Walaupun Adam dan Hawa jatuh dalam dosa, Roh Allah masih ada di dalam diri manusia sampai di Kejadian 6. Dalam Kejadian 6:2-3 tertulis, “Maka anak-anak Allah melihat, bahwa anak-anak perempuan manusia itu cantik-cantik, lalu mereka mengambil isteri dari antara perempuan-perempuan itu, siapa saja yang disukai mereka. Berfirmanlah TUHAN: ‘Roh-Ku tidak akan selama-lamanya tinggal di dalam manusia, karena manusia itu adalah daging, tetapi umurnya akan seratus dua puluh tahun saja.’” Allah undur dari manusia dikarenakan manusia “daging” adanya. Maksudnya bahwa dalam berperilaku, manusia hanya mau memuaskan keinginan “daging”-nya sehingga tidak melakukan kehendak Allah. Hal ini ditunjukkan dengan perilaku mereka dalam memilih pasangan hidup.

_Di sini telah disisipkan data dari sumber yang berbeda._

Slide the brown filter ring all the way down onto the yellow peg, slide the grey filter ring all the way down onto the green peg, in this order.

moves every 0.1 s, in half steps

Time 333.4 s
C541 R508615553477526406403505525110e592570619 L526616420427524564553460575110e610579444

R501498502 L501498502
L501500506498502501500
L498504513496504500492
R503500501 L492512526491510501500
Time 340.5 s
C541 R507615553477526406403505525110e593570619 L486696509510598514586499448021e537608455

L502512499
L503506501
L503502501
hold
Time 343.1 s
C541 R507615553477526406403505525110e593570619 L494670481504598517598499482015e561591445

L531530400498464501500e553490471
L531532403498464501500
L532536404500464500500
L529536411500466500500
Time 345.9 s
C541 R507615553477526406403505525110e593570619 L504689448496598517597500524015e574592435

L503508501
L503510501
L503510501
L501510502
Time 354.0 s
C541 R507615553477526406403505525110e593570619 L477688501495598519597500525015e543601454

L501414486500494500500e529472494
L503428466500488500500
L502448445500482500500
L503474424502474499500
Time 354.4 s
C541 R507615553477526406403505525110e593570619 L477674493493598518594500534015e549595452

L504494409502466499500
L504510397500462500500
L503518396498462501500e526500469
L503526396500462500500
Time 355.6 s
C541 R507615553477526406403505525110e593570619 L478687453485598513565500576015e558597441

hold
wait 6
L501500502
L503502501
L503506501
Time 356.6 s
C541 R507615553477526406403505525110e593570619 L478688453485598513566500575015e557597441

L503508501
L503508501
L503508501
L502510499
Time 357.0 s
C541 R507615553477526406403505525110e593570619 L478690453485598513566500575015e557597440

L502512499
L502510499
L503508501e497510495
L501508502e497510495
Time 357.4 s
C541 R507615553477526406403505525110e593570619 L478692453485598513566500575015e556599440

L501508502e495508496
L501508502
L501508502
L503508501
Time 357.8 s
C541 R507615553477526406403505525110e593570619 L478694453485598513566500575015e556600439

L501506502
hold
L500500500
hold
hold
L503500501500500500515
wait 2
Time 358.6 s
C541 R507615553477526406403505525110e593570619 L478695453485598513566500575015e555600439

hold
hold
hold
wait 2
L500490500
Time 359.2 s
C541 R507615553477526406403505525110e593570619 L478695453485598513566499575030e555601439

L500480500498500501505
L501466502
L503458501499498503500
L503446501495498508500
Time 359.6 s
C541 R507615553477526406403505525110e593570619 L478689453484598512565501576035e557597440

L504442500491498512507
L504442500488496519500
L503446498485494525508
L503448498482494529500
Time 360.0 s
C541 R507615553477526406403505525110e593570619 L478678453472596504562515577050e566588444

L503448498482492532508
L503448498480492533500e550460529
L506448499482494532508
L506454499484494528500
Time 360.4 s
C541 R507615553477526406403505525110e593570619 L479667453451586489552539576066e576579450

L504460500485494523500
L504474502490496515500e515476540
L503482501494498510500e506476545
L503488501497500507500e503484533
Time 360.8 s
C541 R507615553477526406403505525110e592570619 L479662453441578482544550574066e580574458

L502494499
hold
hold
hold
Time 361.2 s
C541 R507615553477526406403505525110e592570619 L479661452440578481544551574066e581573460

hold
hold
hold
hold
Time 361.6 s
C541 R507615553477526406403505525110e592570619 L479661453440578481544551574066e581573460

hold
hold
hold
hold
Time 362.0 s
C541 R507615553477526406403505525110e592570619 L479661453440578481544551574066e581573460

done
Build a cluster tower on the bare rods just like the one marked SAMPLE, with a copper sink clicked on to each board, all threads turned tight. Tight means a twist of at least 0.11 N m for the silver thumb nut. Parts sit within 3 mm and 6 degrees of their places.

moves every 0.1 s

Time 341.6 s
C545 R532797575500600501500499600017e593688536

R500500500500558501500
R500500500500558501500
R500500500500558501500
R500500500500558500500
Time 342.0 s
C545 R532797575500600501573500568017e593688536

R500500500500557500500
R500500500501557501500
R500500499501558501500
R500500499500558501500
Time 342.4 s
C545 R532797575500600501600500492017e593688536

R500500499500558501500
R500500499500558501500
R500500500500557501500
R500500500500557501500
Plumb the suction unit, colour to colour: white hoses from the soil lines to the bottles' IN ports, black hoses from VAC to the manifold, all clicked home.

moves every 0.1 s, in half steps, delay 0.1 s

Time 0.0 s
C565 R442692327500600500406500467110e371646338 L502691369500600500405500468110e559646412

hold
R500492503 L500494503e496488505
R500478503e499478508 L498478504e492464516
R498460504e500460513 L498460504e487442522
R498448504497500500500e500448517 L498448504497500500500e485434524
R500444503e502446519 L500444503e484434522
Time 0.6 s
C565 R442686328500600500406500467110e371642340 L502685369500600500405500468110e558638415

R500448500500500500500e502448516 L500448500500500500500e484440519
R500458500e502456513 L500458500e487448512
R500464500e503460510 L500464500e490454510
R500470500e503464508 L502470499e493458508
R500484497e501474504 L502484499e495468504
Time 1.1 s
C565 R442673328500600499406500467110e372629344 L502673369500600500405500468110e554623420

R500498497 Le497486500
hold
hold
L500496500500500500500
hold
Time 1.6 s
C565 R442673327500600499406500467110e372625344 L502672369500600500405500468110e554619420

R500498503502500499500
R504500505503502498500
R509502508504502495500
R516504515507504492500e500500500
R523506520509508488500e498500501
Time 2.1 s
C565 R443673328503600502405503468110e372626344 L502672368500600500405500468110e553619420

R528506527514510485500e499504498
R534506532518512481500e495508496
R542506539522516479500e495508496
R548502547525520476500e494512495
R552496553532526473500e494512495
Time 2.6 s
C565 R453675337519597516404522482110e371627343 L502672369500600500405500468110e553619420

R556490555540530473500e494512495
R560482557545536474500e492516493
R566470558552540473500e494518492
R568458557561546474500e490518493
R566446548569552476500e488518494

Manusia itu daging (Ibr. ḇā·śār; ר ש ב), hanya mau menyenangkan diri sendiri sehingga tidak bisa bersekutu dengan dengan Allah melalui Roh-Nya. Sejak Roh Allah undur, tidak ada lagi relasi atau hubungan ideal atau proporsional antara Allah dan manusia. Sejak itu juga, manusia memiliki kekosongan dalam dirinya yang tidak pernah dapat terisi oleh apa pun dan siapa pun, sebab hanya Allah di dalam dan melalui Roh-Nya yang dapat mengisinya. Keselamatan dalam Yesus Kristus dapat mengembalikan hubungan itu. Hubungan Allah sebagai Bapa dengan manusia sebagai anak yang terputus. Salib Kristus yang menghubungkan kembali Allah dengan manusia dan karena salib itu Allah memberikan Roh Kudus sebagai meterai dalam kehidupan orang percaya. Oleh sebab itu, orang percaya harus membuka diri dan berjuang untuk memiliki kembali hubungan atau relasi yang saling mengisi, relasi yang eksklusif, proporsional, dan ideal.